Jesus Encounter with the Samaritan Woman

Jesus’ Encounter with the Samaritan Woman in Its Narrative Context
Most of the episodes in the first of part of John’s Gospel, the so-called Book of Signs (1:19-12:50), involve Jesus’ interaction with Jewish religious authorities and institutions. Jesus’ self-revelation through “signs,” John’s word for Jesus’ miraculous acts, and through sayings, particularly the “I am” discourses, occurs in the context of critical and often hostile interaction with Jewish religious authorities. Consider how John’s account of Jesus’ encounter with the Samaritan woman (4:1-42) fits within a narrative that presents a sustained critique of Jewish religious authorities and institutions.

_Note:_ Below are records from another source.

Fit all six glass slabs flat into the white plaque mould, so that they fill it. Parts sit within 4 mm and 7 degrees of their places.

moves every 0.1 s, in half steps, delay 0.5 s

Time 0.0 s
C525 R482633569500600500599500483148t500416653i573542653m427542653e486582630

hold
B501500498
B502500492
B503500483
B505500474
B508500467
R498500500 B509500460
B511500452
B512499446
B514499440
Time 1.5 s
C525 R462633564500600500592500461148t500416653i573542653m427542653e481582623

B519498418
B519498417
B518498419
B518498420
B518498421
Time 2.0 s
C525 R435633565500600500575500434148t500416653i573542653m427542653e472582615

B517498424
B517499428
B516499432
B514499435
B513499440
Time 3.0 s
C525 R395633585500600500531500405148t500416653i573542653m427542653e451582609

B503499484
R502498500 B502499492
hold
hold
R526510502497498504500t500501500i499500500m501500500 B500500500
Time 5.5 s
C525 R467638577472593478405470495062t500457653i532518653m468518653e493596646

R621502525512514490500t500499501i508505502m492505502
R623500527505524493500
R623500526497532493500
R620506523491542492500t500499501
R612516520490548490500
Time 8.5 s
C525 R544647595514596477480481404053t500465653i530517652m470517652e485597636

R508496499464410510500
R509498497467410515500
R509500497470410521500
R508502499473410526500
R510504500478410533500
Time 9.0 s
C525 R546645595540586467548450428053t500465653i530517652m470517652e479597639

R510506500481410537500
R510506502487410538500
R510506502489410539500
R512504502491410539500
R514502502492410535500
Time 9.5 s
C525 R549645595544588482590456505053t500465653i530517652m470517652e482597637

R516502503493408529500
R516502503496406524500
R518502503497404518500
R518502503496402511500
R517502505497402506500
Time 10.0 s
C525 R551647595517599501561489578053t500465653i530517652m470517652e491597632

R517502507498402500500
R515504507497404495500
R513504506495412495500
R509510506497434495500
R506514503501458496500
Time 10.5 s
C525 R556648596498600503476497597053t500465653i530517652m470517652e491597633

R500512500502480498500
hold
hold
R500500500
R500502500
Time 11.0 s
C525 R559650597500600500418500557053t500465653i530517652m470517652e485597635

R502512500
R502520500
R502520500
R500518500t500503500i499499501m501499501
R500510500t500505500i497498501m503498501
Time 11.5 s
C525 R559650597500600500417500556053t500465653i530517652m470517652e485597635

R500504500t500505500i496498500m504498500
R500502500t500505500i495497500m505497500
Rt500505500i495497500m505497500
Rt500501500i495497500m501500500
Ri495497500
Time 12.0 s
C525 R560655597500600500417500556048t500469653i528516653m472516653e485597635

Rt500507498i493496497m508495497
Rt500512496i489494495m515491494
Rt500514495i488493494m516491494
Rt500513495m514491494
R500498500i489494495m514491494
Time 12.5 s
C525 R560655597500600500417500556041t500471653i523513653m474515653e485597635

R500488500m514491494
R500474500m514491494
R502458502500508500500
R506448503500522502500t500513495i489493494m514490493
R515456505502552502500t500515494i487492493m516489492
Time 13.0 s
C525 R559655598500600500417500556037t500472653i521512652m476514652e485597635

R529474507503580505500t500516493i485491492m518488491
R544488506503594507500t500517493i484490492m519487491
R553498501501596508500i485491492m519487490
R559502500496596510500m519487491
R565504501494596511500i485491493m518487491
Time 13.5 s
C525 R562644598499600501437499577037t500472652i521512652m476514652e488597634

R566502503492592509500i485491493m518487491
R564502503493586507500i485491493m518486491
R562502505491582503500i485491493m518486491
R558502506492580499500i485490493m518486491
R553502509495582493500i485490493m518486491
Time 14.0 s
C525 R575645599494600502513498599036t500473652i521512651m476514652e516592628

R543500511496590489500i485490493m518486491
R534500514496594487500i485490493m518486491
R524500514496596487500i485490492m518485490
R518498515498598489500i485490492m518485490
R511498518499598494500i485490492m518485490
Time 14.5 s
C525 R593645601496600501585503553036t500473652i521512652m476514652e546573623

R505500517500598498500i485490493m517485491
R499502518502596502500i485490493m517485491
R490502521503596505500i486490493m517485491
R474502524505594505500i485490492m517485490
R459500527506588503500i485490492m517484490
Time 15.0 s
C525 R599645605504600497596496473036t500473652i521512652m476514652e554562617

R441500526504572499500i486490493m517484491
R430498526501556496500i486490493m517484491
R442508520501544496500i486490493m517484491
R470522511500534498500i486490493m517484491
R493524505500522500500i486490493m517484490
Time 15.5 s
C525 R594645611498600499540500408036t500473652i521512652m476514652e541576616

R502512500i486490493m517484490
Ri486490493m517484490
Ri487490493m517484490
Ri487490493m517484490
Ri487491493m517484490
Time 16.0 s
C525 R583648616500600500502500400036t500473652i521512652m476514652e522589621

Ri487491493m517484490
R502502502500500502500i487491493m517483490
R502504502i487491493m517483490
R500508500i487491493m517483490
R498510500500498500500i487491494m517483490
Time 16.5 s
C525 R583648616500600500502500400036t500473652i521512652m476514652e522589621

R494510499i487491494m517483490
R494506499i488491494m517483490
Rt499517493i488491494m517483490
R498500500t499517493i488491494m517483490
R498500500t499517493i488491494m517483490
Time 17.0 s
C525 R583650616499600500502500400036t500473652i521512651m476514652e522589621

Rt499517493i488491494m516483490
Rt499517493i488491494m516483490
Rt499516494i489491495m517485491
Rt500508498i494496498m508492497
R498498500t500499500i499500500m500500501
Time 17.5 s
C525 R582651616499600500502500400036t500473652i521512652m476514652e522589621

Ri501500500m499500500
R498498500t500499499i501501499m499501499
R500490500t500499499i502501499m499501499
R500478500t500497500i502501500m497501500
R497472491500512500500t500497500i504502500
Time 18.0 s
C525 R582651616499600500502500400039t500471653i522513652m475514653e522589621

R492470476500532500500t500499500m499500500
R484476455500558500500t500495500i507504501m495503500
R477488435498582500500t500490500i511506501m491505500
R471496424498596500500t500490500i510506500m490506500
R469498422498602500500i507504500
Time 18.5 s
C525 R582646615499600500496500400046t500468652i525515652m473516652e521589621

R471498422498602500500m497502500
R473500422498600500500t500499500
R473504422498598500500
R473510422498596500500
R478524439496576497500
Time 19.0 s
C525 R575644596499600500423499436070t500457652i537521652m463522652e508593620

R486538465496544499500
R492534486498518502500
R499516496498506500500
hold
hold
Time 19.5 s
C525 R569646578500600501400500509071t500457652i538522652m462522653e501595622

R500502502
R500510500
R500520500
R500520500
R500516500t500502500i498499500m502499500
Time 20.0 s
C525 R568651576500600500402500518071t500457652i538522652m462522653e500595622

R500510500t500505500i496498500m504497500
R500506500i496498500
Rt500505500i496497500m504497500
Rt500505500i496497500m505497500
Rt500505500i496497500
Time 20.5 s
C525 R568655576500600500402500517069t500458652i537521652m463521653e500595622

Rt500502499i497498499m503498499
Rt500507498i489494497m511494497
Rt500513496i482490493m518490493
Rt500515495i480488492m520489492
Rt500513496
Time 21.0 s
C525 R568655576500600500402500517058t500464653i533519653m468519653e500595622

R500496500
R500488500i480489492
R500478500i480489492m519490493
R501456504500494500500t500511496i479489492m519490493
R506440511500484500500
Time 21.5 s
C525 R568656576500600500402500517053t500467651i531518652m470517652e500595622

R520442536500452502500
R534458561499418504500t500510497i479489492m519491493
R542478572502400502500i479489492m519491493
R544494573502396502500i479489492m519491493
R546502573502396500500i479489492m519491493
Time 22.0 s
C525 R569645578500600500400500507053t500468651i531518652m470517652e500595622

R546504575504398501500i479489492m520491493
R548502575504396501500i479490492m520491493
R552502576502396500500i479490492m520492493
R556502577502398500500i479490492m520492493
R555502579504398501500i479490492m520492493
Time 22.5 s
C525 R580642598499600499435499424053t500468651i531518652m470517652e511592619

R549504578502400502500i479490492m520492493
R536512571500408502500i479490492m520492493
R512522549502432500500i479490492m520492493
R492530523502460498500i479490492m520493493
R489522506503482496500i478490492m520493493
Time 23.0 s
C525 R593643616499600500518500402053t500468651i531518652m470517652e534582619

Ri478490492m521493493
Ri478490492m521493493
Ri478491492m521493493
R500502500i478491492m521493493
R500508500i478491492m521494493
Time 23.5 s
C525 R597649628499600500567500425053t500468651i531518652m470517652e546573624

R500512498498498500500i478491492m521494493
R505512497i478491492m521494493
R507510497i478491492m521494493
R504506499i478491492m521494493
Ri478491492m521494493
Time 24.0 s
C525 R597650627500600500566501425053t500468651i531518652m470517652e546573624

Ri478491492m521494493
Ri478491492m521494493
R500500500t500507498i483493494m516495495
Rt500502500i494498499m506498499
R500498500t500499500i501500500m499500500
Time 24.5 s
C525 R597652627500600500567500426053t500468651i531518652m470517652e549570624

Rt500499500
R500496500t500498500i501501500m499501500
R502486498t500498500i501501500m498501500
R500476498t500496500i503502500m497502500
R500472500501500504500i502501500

  1. Note how Jesus turns the Samaritan woman’s remark about the religious reason for division between Jews and Samaritans into a critique of religion institution in general. How do Jesus’ comments about worship in Jerusalem relate to his action at the temple and his proclamation about it in chapter 2?
  2. How do Jesus’ comments about the Jerusalem temple in chapters 2 and 4 relate to testimony about the activity of God’s Logos in the prologue (1:18)? Note the statement, “The Word (Logos) became flesh and lived among us” (1:14; NRSV). The Greek word translated “lived” literally means “pitched a tent.” For a discussion of what this means in a Jewish context, see Dorothy Ann Lee’s comments in NIB One Volume Commentary, p. 713. Note the reference to “my tent” in Sirach 24:8, in the midst of verses describing the work of Wisdom. In the sections “Christology” and “Background of the Prologue” in Introducing Jesus and the Gospels (277-279), Murphy discusses parallels between the work of Wisdom in Jewish scripture and Christ’s work as the Logos. Consider how John’s Gospel affirms the universal scope of the redemptive work of the Logos in contrast to Sirach’s description of God creating a dwelling place for Wisdom in the Jerusalem temple.
  3. Comparing Jesus’ encounter with the Samaritan woman with his encounter with Nicodemus. Does the Samaritan woman understand Jesus’ testimony about himself and his work any better than Nicodemus? How does her action after her encounter with Jesus compare with that of Nicodemus? Consider how this episode focuses on the relation of faith to understanding, a theme that arises later in episodes involving Jesus interaction with his disciples (6:60-71) and his brothers (7:1-8).
  4. Note the interpretative comment for 4:16-19 in NISB. Based on your analysis of how 4:1-42 functions within narrative structure of John’s Gospel, do you agree with Gail O’Day’s judgment that John’s account of Jesus and the Samaritan woman “has been consistently misinterpreted”? If this judgment is correct, why is it? Is Jesus’ critique of religious authorities and institutions in John’s Gospel relevant to Christian churches today?